Comparing the performance of machine learning algorithms for remote and in situ estimations of chlorophyll‐a content: A case study in the Tri An Reservoir, Vietnam

Chlorophyll-a (Chl-a) is one of the most important indicators of the trophic status of inland waters, and its continued monitoring is essential. Recently, the operated Sentinel-2 MSI satellite offers high spatial resolution images for remote water quality monitoring. In this study, we tested the performance of the three well-known machine learning (ML) (random forest [RF], support vector machine [SVM], and Gaussian process [GP]) and the two novel ML (extreme gradient boost (XGB) and CatBoost [CB]) models for estimation a wide range of Chl-a concentration (10.1-798.7 μg/L) using the Sentinel-2 MSI data and in situ water quality measurement in the Tri An Reservoir (TAR), Vietnam.

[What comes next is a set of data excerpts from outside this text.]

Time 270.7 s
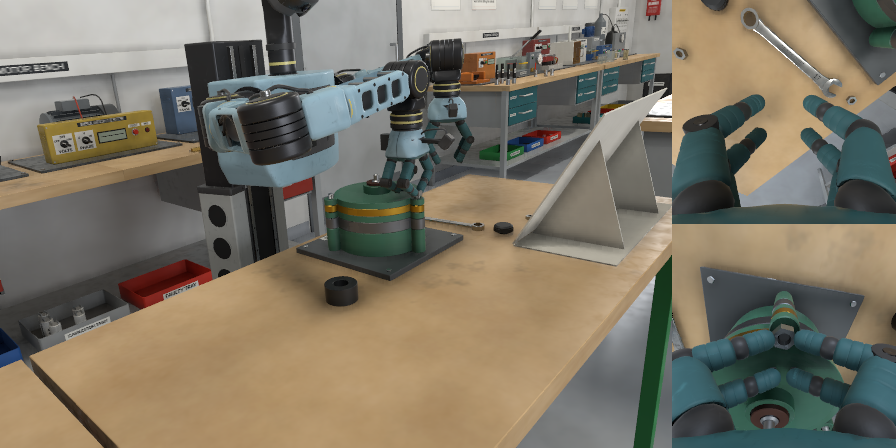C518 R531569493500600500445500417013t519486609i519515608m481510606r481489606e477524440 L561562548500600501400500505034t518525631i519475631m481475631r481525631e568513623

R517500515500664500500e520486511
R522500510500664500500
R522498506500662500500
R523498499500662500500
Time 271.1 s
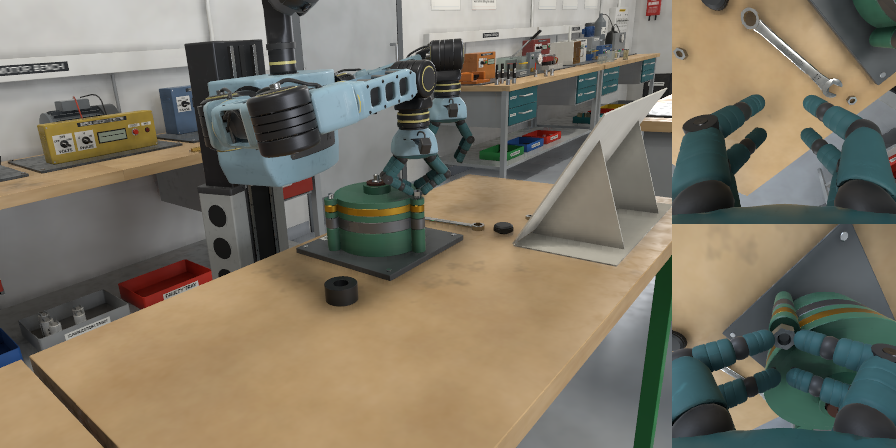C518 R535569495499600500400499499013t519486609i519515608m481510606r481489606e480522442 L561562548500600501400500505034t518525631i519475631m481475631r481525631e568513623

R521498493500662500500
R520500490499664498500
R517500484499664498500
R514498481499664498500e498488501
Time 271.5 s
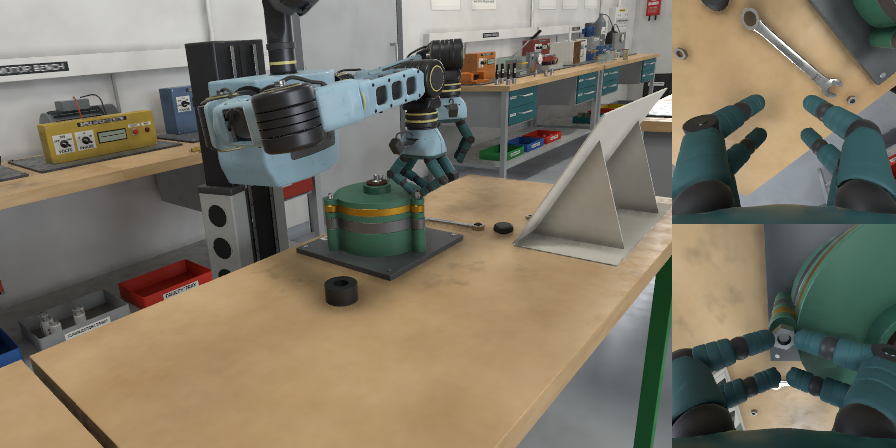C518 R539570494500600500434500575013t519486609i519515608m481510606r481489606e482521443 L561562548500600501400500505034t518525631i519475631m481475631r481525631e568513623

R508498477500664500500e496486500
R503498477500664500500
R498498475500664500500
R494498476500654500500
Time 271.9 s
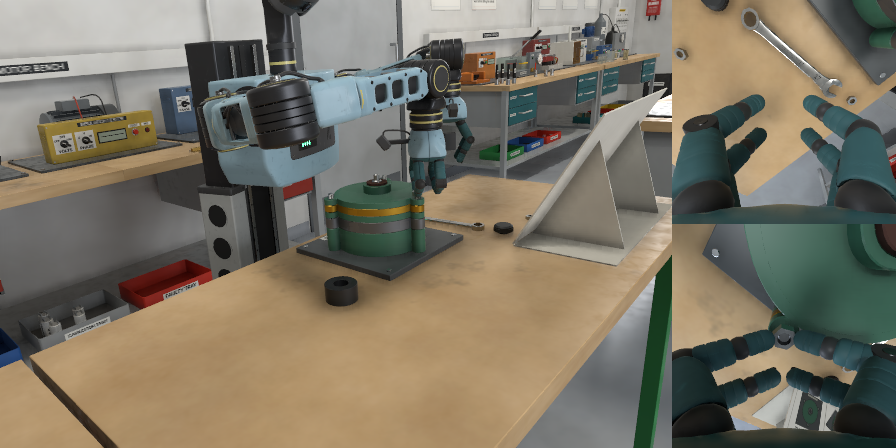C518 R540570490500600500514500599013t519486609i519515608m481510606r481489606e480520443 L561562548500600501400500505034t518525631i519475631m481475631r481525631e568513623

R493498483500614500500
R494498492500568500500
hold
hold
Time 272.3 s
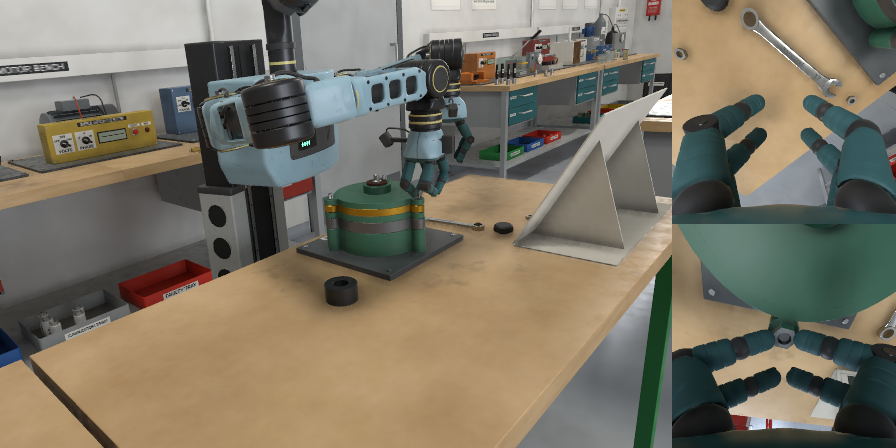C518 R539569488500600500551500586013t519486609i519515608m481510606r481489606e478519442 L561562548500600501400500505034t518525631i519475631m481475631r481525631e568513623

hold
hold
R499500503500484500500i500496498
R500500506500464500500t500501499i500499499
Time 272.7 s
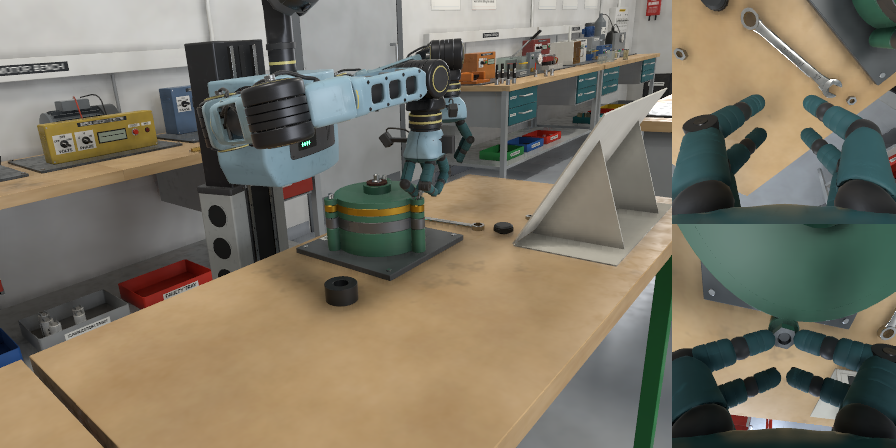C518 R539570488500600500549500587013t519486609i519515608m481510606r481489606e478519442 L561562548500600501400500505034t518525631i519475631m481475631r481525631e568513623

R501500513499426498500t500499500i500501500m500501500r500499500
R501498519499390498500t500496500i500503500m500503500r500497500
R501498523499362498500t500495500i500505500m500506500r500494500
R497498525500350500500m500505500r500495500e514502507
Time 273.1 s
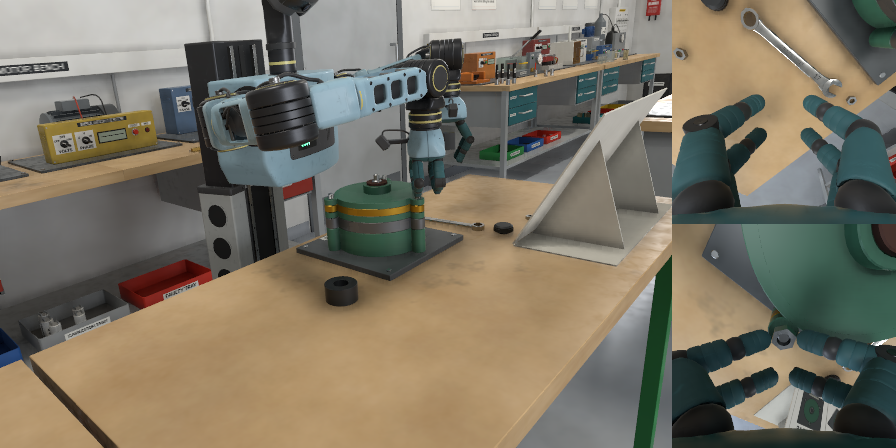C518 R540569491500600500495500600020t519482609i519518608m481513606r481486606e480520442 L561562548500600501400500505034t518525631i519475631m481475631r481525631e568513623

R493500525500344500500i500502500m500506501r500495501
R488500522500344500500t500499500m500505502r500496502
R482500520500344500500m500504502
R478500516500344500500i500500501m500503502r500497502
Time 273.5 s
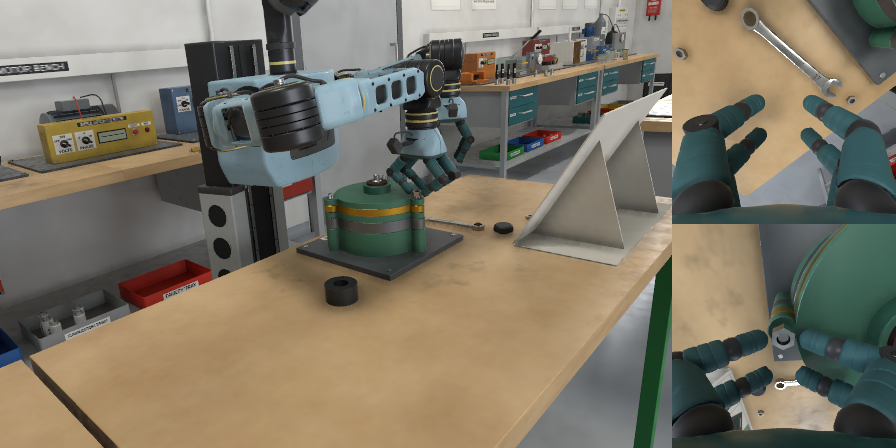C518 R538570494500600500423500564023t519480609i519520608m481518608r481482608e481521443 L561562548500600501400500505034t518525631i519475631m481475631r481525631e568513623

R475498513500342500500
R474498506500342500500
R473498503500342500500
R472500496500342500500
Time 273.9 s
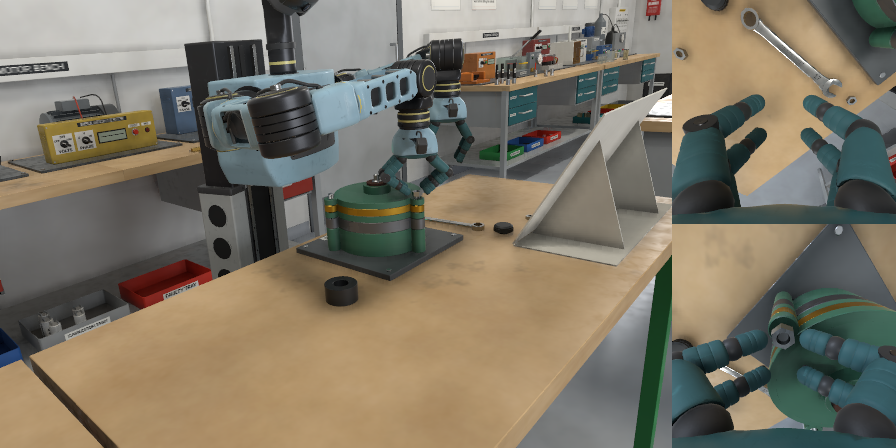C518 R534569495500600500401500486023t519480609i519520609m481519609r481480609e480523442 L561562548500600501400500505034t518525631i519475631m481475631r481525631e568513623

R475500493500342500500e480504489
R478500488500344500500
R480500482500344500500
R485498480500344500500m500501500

GP indicated the most reliable model for predicting Chl-a from water quality parameters (R2 = 0.85, root-mean-square error [RMSE] = 56.65 μg/L, Akaike's information criterion [AIC] = 575.10, and Bayesian information criterion [BIC] = 595.24). Regarding input model as water surface reflectance, CB was the superior model for Chl-a retrieval (R2 = 0.84, RMSE = 46.28 μg/L, AIC = 229.18, and BIC = 238.50). Our results indicated that GP and CB are the two best models for the prediction of Chl-a in TAR. Overall, the Sentinel-2 MSI coupled with ML algorithms is a reliable, inexpensive, and accurate instrument for monitoring Chl-a in inland waters. PRACTITIONER POINTS: Machine learning algorithms were used for both remote sensing data and in situ water quality measurements. The performance of five well-known machine learning models was tested Gaussian process was the most reliable model for predicting Chl-a from water quality parameters CatBoost was the best model for Chl-a retrieval from water surface reflectance.